Amsterdam in a Day
Amsterdam Travel Blog› entry 3 of 4 › view all entries
Since we had limited time in Amsterdam, I decided to try to pack as much into today as I could. We got an early start and enjoyed breakfast at our hotel (included in the price of the rooms). In addition to regular breakfast fare, they had the most excellent cherry preserves made right there that were amazing on a croissant! That with some coffee and I was pretty happy!
We walked down to the "Dam" where the Amstel River was first dammed up. It was a nice cool morning -- 70's and not many people out yet. We took a boat tour of the canals and it was a great way to get my bearings. The city is built on concentric circles of canals.
Our next stop was the Anne Frank House. It was so amazing to see the actual home and rooms where she hid from the Nazi's with her family in the back of the jam and jelly shop where her father worked. It was a very moving experience. The exhibit has various media to watch and read and experience. It was particularly moving to me when we went through the false bookcase door into the secret annex. I cannot imagine hiding in a place like that for 2 years. Only the father survived. Anne and her sister died at Bergen Belsen. Her mother died at Auschwitz. The father survived only because he was in a hospital at the time of the liberation of Amsterdam.
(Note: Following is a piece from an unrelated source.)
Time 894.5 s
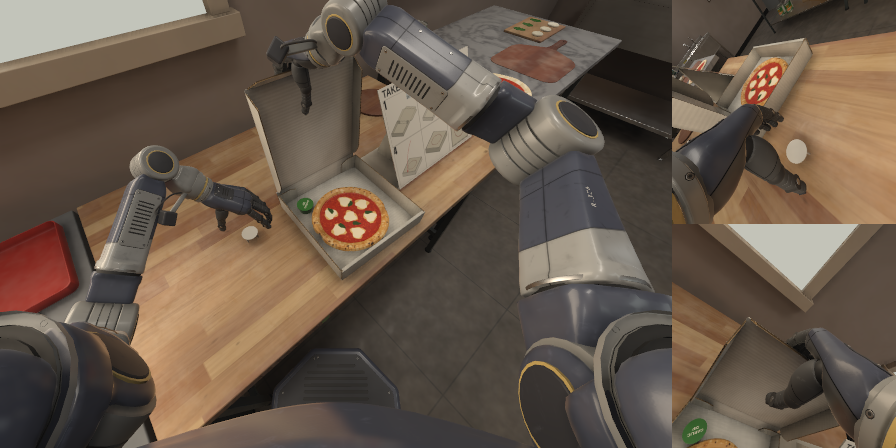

We stopped for lunch at a pizza place and had a pizza margherita, very plain and simple -- but it hit the spot.
The Rijksmuseum was our next adventure. It is the largest and most famous museum in Holland. We did the headset tour and saw some beautiful artwork -- pieces like Rembrandt's Nightwatch, the Jewish Bride, a self portrait and the Five Businessmen. I also enjoyed the Vermeer and Frans Hals pieces quite a bit. I had never spent much time studying Dutch artists other than Rembrandt, so the tour was a nice way to learn a bit about lesser known but still important artists.
For dinner, I made reservations at an Indonesian restaurant called Sama Sebo. Much of Indonesia was colonized by the Dutch, and there is a long relationship between the two nations. Dutch merchants who spent time in Indonesia introduced Indonesian food back to the mother country and the Dutch have evidently had a love affair with Indonesian food ever since. We ordered the "Rijsttafel" which literally means the "Rice Table." It is a way to sample many different Indonesian dishes at one time. You get many little plates of food. The Merchants of old used to like to do the Rijsttafel for their friends back in Holland to impress them with the quantity and difference of all the dishes. Rob and I shared 23 different dishes that night -- and nearly at it all! It was a great experience.
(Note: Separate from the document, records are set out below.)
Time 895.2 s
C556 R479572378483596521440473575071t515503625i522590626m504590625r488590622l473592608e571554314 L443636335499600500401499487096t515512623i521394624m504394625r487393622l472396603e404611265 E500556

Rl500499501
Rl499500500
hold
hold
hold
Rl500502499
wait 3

After our meal, we walked to the infamous Red Light District of Amsterdam. The streets were very crowded that night and especially in the Red Light area. It is just like you hear -- glass doors and picture windows wiht red neon lights around them and ll kinds of different ladies of the night trying to tempt you to enter. We saw all shapes, sizes and colors! We also saw three fist fights in this area -- and all were liquored up Brits. I heard that some airline had a special going from the UK where you could fly to Amsterdam on the cheap, so lots of guys were doing that and then getting hammered once they got to Amsterdam. We did not see a lot of guys going into the "houses" in the Red Light District though, but a few did.